Surrey, like most of the communities in the Fraser Valley had limited early health care. Neighbours helped out neighbours in case of accident, illness or child birth. Many local women, like Mary Shannon, were very experienced in child birth and could be called to act as a midwives. Serious cases or surgical cases were taken to Royal Columbian Hospital in New Westminster where a doctor was available. A G.G. Fife practiced medicine in the northeast corner of Surrey from 1905 on. He was a medical doctor who was never licensed in BC. His daughter, Mrs. Barbara Fife Booth, told the following story of her pioneer father.

My father was G.G. Fife, MD. He came from a good family in Ontario and that is where he got his medical degree. He never did get a license to practice medicine in British Columbia. I don't know why? He farmed in Langley first and in 1898 he married Mary Elizabeth Speirs. She taught in the first old Port Kells School. In 1905, when I was five years old, we came to a farm in Surrey. Art Knapp has that place now for his nursery stock.
Father always helped people with his knowledge of medicine: logging accidents, injuries on farms, women having babies; but he didn't operate on people. If they needed that he sent them to New Westminster or Vancouver. I wasn't very old when I would help Mother get rags and sugar bags and bleach them out and boil them to make bandages. We used to keep them in glass jars. Father used to gather herbs and make his own medicines, like liniment and cough syrup. He couldn't get anesthetics to he carried a bottle or two of whiskey in his saddle bags. He did dental work and veterinary work too.
I remember he had three chamois bags, one for his medical things, one for his dental instruments, and one for his veterinary stuff.
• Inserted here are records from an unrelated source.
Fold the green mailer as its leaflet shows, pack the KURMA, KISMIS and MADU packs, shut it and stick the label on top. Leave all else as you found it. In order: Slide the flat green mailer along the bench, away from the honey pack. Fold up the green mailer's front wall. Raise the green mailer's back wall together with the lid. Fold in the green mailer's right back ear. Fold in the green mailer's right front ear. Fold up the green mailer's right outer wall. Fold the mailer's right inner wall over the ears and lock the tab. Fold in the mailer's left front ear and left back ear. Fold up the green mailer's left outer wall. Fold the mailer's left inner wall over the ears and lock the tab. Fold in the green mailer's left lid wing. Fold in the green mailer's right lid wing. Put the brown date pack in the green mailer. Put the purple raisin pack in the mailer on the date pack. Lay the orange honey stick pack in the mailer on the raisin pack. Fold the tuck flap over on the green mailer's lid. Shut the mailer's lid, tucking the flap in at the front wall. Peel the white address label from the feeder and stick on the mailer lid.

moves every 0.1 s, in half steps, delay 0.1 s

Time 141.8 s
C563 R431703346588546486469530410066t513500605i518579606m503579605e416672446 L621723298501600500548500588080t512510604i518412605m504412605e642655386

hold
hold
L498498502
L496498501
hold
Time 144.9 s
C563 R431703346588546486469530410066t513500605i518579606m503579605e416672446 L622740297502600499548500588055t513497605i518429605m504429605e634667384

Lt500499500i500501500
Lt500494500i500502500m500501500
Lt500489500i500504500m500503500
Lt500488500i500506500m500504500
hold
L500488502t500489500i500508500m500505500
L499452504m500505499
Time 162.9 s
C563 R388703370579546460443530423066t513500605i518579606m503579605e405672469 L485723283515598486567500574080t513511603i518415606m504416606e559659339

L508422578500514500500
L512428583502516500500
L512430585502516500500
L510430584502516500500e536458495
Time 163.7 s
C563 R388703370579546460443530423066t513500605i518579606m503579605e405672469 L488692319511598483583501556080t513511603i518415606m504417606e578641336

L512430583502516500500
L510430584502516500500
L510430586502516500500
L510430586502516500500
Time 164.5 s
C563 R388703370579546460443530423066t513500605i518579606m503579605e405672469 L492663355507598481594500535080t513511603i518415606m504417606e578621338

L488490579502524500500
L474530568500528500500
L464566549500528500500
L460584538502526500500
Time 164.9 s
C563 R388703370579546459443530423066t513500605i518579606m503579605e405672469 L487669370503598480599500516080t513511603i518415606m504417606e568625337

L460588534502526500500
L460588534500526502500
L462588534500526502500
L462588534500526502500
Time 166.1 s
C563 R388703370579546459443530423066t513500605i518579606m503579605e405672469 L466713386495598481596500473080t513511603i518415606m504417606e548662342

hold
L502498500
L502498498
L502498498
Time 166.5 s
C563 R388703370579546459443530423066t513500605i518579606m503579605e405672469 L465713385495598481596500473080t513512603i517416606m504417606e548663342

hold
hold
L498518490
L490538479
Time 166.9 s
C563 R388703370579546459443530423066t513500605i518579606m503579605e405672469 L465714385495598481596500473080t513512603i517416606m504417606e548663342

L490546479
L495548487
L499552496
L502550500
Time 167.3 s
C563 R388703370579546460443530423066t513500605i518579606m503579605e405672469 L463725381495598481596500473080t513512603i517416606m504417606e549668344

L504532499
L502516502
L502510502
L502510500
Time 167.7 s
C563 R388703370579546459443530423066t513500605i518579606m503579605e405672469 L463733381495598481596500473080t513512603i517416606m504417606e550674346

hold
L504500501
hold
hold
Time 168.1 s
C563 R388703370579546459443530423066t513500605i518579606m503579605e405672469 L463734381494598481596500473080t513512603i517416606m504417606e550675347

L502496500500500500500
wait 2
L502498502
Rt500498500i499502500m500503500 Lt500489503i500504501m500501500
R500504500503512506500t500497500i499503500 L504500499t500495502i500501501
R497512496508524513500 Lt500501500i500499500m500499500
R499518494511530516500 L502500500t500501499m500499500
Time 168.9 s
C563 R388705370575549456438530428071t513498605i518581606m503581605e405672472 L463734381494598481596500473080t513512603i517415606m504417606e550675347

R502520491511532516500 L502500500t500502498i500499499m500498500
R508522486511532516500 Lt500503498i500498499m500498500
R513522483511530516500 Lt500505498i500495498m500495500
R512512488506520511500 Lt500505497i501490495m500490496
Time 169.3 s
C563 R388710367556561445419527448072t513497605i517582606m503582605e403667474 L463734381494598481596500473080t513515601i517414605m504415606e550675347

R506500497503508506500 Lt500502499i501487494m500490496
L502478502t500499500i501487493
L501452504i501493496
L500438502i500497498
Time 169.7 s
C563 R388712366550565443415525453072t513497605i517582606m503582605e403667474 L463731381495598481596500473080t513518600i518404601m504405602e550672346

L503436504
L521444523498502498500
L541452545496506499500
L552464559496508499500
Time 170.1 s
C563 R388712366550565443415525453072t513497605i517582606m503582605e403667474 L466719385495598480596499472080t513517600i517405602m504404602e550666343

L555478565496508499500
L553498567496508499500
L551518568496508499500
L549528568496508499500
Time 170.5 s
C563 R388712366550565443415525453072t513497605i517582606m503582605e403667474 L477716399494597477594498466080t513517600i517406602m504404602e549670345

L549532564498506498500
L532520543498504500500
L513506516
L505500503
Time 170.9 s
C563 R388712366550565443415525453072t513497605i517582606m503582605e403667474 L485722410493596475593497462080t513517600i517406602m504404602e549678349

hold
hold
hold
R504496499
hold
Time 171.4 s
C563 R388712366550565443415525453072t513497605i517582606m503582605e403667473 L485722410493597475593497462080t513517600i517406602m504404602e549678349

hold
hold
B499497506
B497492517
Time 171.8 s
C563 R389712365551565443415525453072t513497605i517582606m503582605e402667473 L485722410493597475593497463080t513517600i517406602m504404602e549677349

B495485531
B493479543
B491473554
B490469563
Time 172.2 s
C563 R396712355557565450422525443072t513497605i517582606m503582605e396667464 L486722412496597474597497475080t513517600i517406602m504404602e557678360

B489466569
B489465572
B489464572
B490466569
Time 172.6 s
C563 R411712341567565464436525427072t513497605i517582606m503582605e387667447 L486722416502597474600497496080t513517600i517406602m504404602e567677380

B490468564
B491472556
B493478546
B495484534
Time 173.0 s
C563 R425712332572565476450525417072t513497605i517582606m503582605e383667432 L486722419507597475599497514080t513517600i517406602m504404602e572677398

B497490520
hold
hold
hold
Father couldn't see anyone or anything suffer. He'd go as far as fifty or sixty miles on horseback if someone sent for him. Of course he couldn't charge, and people were poor anyway. Sometimes they gave him money or some venison or something. Surrey Story. G. Fern Treleaven p63

Health Officers

In 1888, four people died as a small pox epidemic was going through the Municipality. Henry T. Thrift was appointed the first Health Officer of Surrey. Mr. Thrift was not a medical doctor but he was appointed to organize a vaccination program that Surrey Council paid for.

In 1895, Council introduced the Physician Aid By-Law and appointed Dr. D. Sutherland as the first Medical Health officer in Surrey at a salary of $200.00 a year. Dr. A.L. Kendal was appointed to the office in 1903 and held the post until 1905. He was succeeded by Dr. Wilson Herald. Dr. E.H. McEwan became the medical health officer in 1907 and was succeeded by Dr. F.D. Sinclair in 1913. Dr. Sinclair came to Surrey in 1911, and except for a period of service during the First World War, he continued to practice in Surrey until his death in 1952.

In 1940, Surrey's population was approximately 15,000. There was one doctor, Dr. Sinclair, and one VON nurse to service the population. The rapidly expanding population had greatly increased the health care load.

VON - Victorian Order of Nurses

In 1937 the Victorian Order of Nurses came into Surrey to provide much needed nursing and home care. In January 1938, Phyllis Bond was designated the first VON for Surrey. She soon began well baby clinics throughout the Municipality. In 1941 Nurse Bond left to be married, and was succeeded by Nurse Mary Martin, and Nurse Bodley. VON services were much in demand for caring for the aged, infirm and chronically ill. Nurses Clara Gould and Mrs. J. Urquhart served White Rock during the 1950s. The VON staff in Surrey grew and was supported by a very active Women's Auxiliary. In the 1970s Provincial Government policy saw private delivery of health care phased out. Thus after 37 years of splendid service in home nursing care, the VON was phased out.

Resident Doctors

Between the World Wars, Surrey had two population focuses; the Cloverdale area and White Rock District. Cloverdale had the advantage of having the residing Medical Health Officer, Dr. Sinclair. In addition, by the 1940s a resident doctor was established in Langley to whom Cloverdale residents had relatively easy access. The sparsely populated North Surrey had access to medical services in New Westminster. The other population focus was the White Rock District. There were a number of attempts by Doctors to set up practices in White Rock, but the small population which declined in the winter season, made it difficult to eke out a satisfactory living. Dr. George Sparks attempted to establish a practice between 1938 and 1942 but did not succeed. During the 20s and 30s many White Rock residents used the services of Blaine's Dr. Franckum who established his practice in 1926 and serviced the region for 18 years. It was not until the end of World War II that White Rock had a large enough permanent population to sustain a full-time medical doctor.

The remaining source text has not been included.